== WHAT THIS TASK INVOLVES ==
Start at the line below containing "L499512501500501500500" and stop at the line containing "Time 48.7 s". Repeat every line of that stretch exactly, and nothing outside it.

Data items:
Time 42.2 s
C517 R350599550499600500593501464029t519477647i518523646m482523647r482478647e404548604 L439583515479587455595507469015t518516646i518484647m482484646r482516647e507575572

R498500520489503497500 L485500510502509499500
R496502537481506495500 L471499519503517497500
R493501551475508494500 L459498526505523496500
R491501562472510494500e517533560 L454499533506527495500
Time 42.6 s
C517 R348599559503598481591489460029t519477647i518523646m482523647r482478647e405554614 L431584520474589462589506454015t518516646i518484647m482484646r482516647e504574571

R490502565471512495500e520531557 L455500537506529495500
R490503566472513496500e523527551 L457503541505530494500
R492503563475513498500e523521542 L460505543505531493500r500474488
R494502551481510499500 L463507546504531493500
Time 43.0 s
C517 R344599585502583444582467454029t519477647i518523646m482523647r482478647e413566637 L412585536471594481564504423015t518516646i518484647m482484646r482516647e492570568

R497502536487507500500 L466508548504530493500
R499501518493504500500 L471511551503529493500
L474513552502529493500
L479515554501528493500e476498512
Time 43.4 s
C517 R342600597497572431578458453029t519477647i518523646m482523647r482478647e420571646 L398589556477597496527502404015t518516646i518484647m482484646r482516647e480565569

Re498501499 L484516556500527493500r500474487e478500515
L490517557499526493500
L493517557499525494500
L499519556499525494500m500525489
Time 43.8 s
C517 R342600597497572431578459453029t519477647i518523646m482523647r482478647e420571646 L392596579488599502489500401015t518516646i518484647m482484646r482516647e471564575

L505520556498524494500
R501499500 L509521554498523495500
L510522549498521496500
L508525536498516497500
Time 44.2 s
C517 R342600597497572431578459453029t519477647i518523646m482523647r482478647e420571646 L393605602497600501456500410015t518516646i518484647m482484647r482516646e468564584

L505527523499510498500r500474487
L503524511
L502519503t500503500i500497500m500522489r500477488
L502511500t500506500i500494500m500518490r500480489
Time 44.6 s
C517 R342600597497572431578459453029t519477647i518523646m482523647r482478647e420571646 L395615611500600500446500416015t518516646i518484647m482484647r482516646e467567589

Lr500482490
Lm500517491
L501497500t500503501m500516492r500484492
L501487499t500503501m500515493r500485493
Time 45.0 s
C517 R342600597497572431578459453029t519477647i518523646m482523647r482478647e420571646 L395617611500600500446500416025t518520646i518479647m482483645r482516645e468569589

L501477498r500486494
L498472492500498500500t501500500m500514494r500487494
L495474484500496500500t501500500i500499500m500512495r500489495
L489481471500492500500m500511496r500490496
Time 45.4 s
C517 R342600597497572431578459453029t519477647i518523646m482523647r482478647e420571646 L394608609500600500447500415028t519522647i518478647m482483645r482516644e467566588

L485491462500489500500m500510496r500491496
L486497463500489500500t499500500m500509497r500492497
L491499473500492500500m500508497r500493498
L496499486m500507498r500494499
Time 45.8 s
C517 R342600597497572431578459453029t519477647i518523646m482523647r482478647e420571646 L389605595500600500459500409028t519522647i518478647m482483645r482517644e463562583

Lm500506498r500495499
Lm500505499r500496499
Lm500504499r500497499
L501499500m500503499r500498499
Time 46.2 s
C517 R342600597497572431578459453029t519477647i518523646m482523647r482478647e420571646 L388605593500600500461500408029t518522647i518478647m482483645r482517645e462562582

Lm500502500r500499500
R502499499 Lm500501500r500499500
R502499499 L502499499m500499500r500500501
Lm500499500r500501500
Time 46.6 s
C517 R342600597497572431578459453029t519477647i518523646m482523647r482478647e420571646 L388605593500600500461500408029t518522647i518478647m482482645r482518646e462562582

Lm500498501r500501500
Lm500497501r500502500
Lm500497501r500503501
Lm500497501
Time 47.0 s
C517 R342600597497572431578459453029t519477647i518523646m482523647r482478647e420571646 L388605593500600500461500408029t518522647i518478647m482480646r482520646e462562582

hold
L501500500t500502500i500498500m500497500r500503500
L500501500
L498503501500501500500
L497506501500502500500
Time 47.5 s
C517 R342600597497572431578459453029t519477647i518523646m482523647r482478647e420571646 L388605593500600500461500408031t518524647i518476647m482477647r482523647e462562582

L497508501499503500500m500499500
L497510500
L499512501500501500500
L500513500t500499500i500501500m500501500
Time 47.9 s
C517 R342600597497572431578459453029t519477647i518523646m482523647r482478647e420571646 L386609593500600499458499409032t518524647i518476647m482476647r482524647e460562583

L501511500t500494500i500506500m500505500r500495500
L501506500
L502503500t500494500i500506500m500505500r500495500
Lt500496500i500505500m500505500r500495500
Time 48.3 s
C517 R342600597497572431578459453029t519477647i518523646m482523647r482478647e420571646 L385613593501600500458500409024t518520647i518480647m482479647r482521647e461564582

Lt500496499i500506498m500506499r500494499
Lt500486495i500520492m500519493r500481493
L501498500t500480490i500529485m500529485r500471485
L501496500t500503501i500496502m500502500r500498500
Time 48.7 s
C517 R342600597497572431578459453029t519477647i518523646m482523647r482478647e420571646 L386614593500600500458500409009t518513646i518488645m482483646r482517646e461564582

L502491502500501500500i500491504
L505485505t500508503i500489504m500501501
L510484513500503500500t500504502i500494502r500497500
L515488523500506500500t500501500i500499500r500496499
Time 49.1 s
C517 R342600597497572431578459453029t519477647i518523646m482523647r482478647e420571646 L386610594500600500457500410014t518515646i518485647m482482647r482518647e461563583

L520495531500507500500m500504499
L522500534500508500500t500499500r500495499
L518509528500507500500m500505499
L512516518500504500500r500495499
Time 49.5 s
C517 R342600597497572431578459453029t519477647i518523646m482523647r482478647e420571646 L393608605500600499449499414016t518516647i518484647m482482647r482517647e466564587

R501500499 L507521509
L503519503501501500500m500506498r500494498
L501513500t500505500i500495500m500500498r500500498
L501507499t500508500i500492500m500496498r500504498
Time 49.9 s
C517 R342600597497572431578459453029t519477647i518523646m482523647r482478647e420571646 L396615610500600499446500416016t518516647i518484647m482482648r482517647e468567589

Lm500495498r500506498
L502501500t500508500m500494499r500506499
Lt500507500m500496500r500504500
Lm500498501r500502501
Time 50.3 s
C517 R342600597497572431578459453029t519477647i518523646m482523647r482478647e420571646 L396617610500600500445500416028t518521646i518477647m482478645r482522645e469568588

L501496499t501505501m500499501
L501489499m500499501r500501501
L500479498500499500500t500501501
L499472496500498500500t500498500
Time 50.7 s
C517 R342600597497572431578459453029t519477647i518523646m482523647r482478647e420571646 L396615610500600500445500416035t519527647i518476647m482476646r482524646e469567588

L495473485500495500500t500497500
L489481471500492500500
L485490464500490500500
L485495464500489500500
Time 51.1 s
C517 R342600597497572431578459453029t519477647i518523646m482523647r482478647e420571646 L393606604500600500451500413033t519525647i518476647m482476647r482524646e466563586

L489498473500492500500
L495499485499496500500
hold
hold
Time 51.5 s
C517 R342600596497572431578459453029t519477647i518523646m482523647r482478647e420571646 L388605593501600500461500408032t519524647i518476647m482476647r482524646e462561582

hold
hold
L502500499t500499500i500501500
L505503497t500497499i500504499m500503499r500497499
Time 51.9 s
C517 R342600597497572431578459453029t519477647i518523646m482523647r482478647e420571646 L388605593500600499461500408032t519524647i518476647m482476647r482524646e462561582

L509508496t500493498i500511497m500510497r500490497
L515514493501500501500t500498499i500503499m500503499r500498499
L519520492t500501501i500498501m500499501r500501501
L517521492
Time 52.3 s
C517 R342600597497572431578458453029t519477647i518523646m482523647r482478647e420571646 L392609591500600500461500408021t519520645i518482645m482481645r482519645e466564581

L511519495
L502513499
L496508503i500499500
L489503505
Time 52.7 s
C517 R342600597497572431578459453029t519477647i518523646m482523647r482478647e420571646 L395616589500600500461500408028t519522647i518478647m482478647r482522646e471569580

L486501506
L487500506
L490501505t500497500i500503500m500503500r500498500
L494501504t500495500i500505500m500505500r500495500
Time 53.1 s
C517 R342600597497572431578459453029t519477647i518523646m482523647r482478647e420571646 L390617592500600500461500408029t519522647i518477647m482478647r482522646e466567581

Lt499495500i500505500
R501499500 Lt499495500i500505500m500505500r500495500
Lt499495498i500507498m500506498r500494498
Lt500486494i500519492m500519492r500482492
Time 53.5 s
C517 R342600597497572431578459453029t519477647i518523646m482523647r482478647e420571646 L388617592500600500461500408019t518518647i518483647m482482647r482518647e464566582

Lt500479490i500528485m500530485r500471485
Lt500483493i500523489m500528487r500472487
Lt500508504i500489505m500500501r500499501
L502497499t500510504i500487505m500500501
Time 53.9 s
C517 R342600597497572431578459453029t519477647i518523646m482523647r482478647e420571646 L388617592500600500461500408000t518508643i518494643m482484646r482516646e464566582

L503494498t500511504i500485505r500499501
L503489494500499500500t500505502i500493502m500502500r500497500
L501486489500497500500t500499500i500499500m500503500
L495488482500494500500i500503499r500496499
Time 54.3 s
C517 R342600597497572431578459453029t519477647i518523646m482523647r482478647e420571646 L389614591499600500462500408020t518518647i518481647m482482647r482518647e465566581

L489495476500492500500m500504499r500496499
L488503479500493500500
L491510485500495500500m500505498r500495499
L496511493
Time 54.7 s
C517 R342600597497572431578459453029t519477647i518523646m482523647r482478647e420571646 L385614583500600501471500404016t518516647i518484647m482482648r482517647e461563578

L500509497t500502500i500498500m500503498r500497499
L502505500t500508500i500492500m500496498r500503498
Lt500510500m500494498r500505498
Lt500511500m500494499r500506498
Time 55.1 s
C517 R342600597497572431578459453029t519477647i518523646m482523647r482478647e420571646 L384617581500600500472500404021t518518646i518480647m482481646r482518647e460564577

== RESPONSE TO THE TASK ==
L499512501500501500500
L500513500t500499500i500501500m500501500
Time 47.9 s
C517 R342600597497572431578459453029t519477647i518523646m482523647r482478647e420571646 L386609593500600499458499409032t518524647i518476647m482476647r482524647e460562583

L501511500t500494500i500506500m500505500r500495500
L501506500
L502503500t500494500i500506500m500505500r500495500
Lt500496500i500505500m500505500r500495500
Time 48.3 s
C517 R342600597497572431578459453029t519477647i518523646m482523647r482478647e420571646 L385613593501600500458500409024t518520647i518480647m482479647r482521647e461564582

Lt500496499i500506498m500506499r500494499
Lt500486495i500520492m500519493r500481493
L501498500t500480490i500529485m500529485r500471485
L501496500t500503501i500496502m500502500r500498500
Time 48.7 s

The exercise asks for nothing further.